Fundraising conferences want the best speakers, the latest and most topical content, real case studies, insightful commentary, sharing results. Right?
If you answered yes to that question then why the hell do we care about whether the person facilitating the session works directly for a charity, or works indirectly for a charity (consultant/agency)?
Quite frankly we shouldn't and we need to stop our obsession with this.
My colleague Sean Triner wrote a piece earlier this week about the same issue. I won't steal his thunder too much, check out what he has to say.
I was speaking to a colleague a little while back who told me about a certain conference that had a mandate to have a certain % of their speakers (in fact almost exclusively) from charities.

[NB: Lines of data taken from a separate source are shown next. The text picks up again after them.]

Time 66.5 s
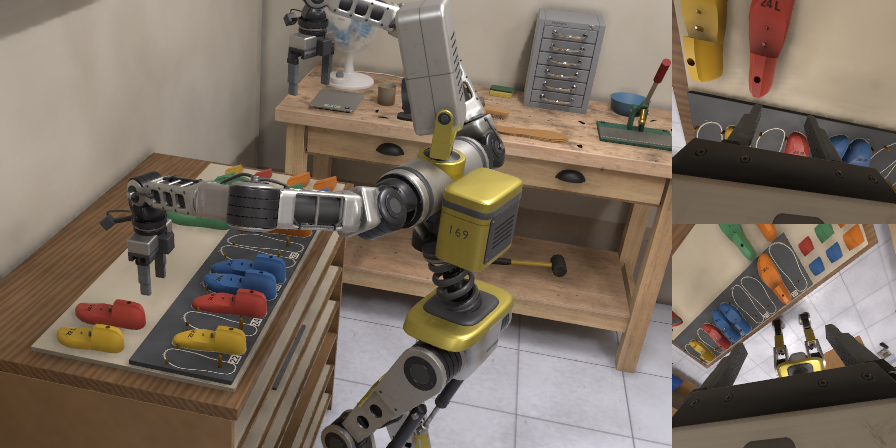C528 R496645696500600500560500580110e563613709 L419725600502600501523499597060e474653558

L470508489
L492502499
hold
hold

This doesn't help anyone. Least of all the delegates. As I mentioned in the first line of this blog, surely we want the best, of everything? If we agree that's the case then it's irrelevant which organization the person at the front of the room is paid by.

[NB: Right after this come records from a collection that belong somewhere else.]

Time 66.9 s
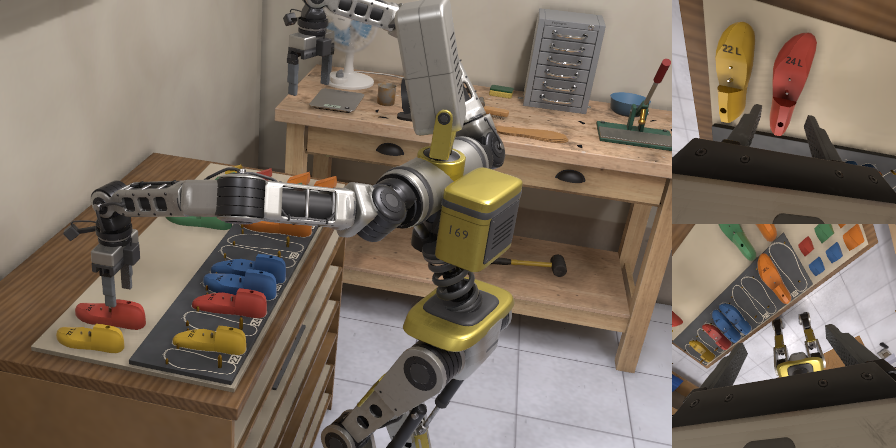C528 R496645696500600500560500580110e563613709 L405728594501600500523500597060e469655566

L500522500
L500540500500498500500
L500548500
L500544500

Of course consultants have a vested interest in speaking. Noone will deny that. But again, if they present loads of really useful, practical case studies, share results and provide tons of brilliant ideas then that's the point. If they don't, then they don't get invited back. Simple. Same goes for charity folks.
I've been fortunate recently to help out the gang at AFP as part of the education committee for Congress 2010. By the way it's shaping up to be a terrific event.
As part of the education committee we're looking for the best of the best. From locally here in Ontario, throughout Canada and from around the world.
It's not a debate about 'charity v consultant'. Hence why Congress is one the leading fundraising get together's in the world.
Check out Sean's article as he looks in depth at the inherent problems with our obsession with consultants speaking.
But please. Please stop complaining about this. Put your hand up and contribute at conferences and understand the reasons why focusing on the best is more critical than focusing on charity speakers.